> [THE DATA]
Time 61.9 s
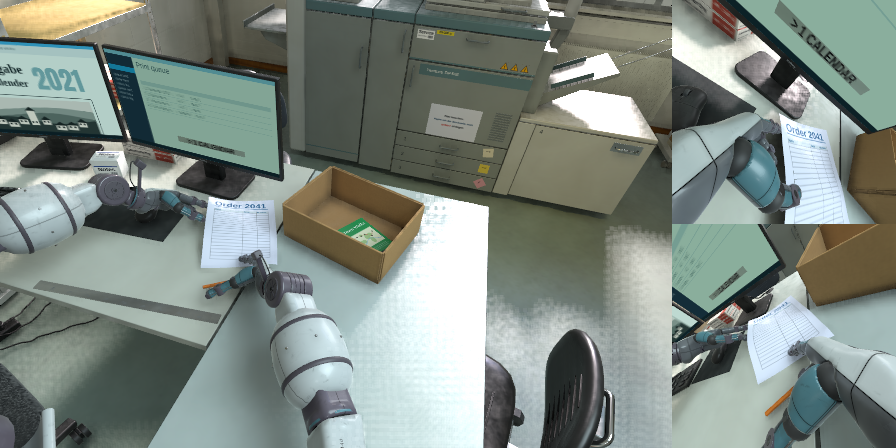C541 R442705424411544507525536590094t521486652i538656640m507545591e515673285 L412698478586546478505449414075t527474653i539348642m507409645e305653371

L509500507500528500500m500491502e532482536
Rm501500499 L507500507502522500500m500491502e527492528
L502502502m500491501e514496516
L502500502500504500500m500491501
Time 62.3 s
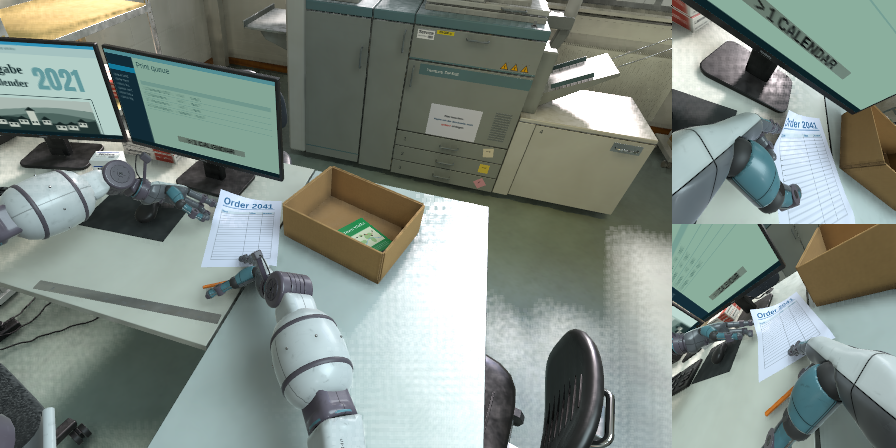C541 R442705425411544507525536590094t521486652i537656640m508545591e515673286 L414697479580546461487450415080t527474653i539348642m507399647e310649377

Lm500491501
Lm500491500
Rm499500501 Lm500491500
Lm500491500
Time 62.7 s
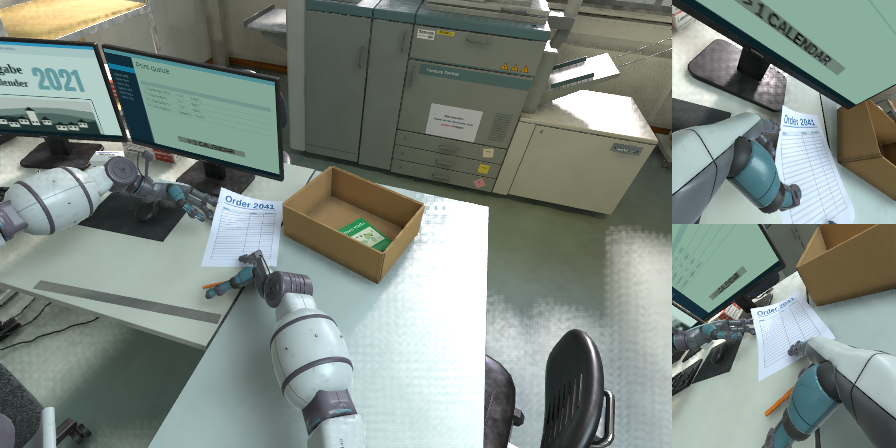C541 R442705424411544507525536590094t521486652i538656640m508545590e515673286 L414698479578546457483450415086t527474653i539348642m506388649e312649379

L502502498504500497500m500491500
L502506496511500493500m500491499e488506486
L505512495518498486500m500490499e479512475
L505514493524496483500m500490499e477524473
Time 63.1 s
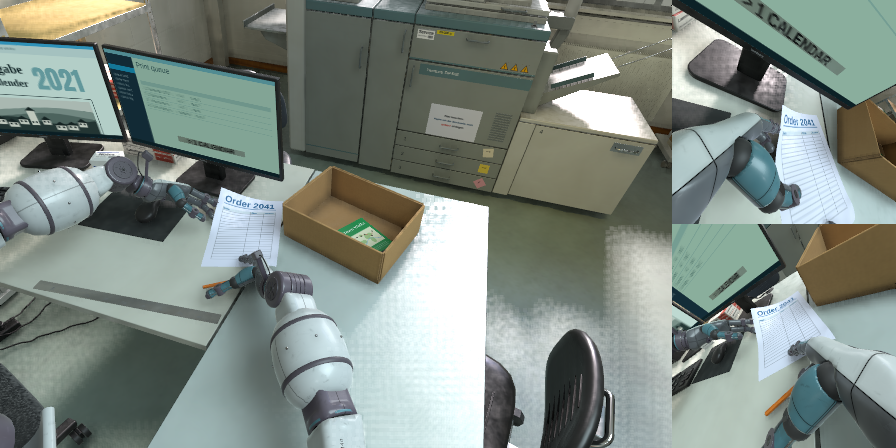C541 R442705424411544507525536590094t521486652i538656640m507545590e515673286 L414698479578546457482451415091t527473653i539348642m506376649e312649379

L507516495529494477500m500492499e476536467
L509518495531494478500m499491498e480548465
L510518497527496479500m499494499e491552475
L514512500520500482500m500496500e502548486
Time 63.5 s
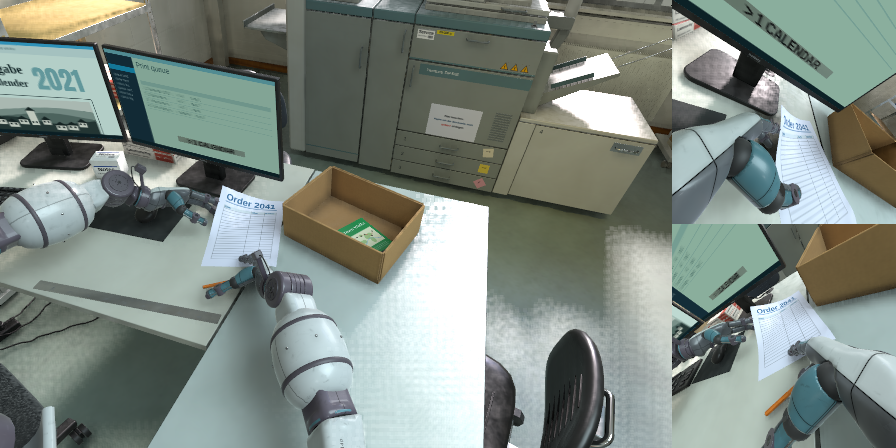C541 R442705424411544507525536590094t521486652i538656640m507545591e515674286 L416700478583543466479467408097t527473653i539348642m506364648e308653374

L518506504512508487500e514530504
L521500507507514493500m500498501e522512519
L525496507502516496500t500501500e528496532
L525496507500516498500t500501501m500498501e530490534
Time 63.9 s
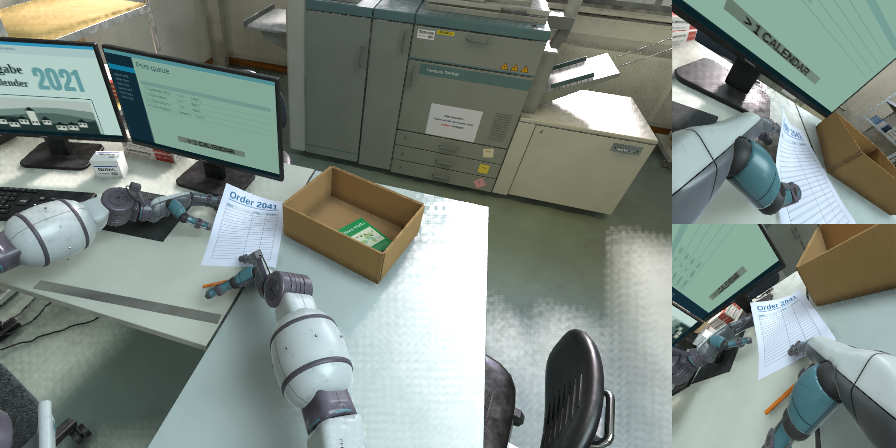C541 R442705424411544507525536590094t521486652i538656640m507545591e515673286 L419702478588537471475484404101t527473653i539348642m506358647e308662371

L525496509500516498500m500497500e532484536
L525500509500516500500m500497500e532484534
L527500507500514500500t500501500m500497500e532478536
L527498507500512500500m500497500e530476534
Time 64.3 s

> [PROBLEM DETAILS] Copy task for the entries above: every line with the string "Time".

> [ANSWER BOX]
Time 61.9 s
Time 62.3 s
Time 62.7 s
Time 63.1 s
Time 63.5 s
Time 63.9 s
Time 64.3 s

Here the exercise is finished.